Listing all files (including Git-tracked)
>>> fs.find("/", detail=False)
[
...
'/.gitignore',
'/README.md',
'/data/.gitignore',
'/data/data.xml',
'/data/features/test.pkl',
'/data/features/train.pkl',
'/data/prepared/test.tsv',
'/data/prepared/train.tsv',
...
'/evaluation/.gitignore',
'/evaluation/importance.png',
'/evaluation/plots/confusion_matrix.json',
'/evaluation/plots/precision_recall.json',
'/evaluation/plots/roc.json',
'/model.pkl',
...
]
This is similar to dvc ls --recursive
CLI command. It returns all of the files
tracked by DVC and Git and if filesystem is opened locally, it also includes the
local untracked files.
Downloading a file or a directory
>>> fs.get_file("data/data.xml", "data.xml")
This downloads "data/data.xml" file to the current working directory as "data.xml" file.

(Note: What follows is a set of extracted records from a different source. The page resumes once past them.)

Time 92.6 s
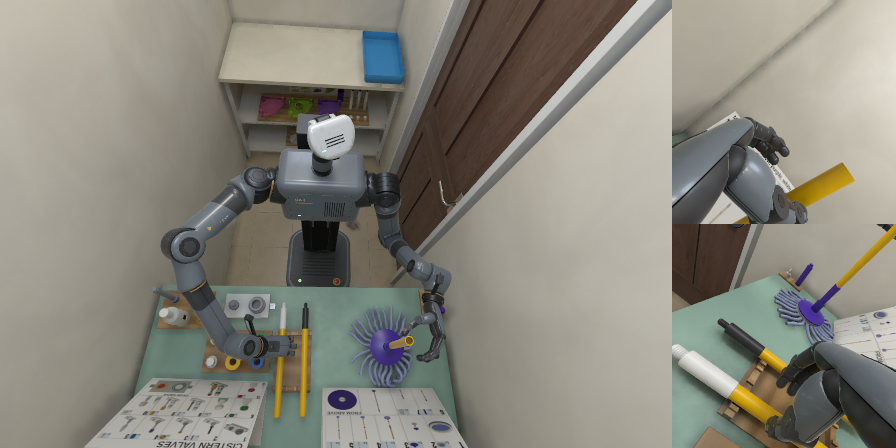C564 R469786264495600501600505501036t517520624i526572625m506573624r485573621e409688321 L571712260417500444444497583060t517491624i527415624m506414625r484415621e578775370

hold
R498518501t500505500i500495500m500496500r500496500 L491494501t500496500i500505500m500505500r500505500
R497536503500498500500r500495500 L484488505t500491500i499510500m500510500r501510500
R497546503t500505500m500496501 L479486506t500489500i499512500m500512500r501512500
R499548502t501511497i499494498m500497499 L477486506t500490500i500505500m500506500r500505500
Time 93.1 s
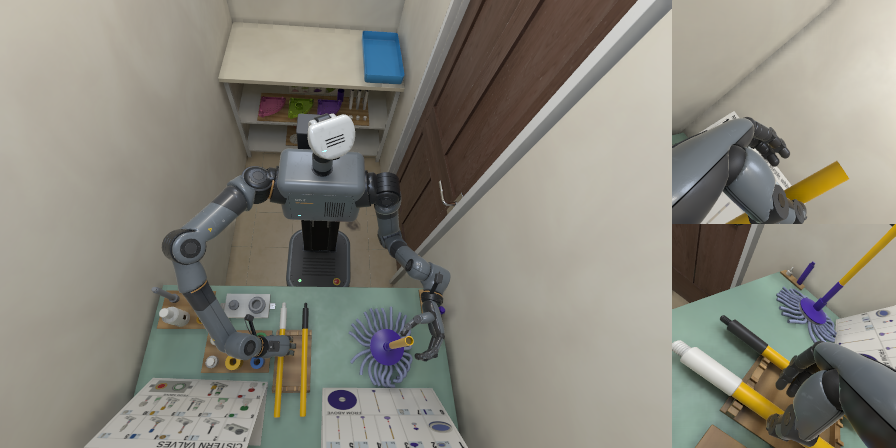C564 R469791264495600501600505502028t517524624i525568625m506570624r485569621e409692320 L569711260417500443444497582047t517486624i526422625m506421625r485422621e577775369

The DVC-tracked files may be downloaded from the cache if it exists or may get streamed from the remote.
>>> fs.get("data", "data", recursive=True)
This downloads all the files in "data" directory - be it Git-tracked or DVC-tracked into a local directory "data". Similarly, DVC might fetch files from remote if they don't exist in the cache.
Using subrepos
If you have
initialized DVC in a subdirectory
of the Git repository, use DVCFileSystem(url, subrepos=True)
to access the
subdirectory.
>>> from dvc.api import DVCFileSystem
>>> url = "https://github.com/iterative/monorepo-example.git"
# by default, DVC initialized in a subdirectory will be ignored
>>> fs = DVCFileSystem(url, rev="develop")
>>> fs.find("nlp", detail=False, dvc_only=True)
[]
# use subrepos=True to list those files
>>> fs = DVCFileSystem(url, subrepos=True, rev="develop")
>>> fs.find("nlp", detail=False, dvc_only=True)
['nlp/data/data.xml', 'nlp/data/features/test.pkl', 'nlp/data/features/train.pkl', 'nlp/data/prepared/test.tsv', 'nlp/data/prepared/train.tsv', 'nlp/eval/importance.png', 'nlp/model.pkl']
fsspec API Reference
As DVCFileSystem is based on fsspec,
it is compatible with most of the APIs that it offers. When DVC is installed in
the same Python environment as any other fsspec-compatible library (such as
Hugging Face Datasets), DVCFileSystem will be used automatically
when a dvc://
filesystem URL is provided to fsspec function calls. For more
details check out the fsspec's API Reference.
Note that dvc://
URLs contain the path to the file you wish to load, relative
to the root of the DVC project. dvc://
URLs should not contain a Git
repository URL. The Git repository URL is provided separately via the url
argument for DVCFileSystem.
When using dvc://
URLs, additional constructor arguments for DVCFileSystem
(such as url
or rev
) should be passed via the storage_options
dictionary
or as keyword arguments, depending on the specific fsspec method behing called.
Please refer to the fsspec documentation for specific details.
fsspec API examples:
For methods which take filesystem arguments as additional keyword arguments:
>>> import fsspec
>>> fsspec.open(
... "dvc://workshop/satellite-data/jan_train.csv",
... url="https://github.com/iterative/dataset-registry.git",
... )
<OpenFile 'workshop/satellite-data/jan_train.csv'>
For methods which take filesystem arguments via the storage_options
dictionary:
>>> import fsspec
>>> fsspec.get_fs_token_paths(
... "dvc://workshop/satellite-data/jan_train.csv",
... storage_options={"url": "https://github.com/iterative/dataset-registry.git"},
... )
(<dvc.fs.dvc._DVCFileSystem object at 0x113f7a290>, '06e54af48d3513bf33a8988c47e6fb47', ['workshop/satellite-data/jan_train.csv'])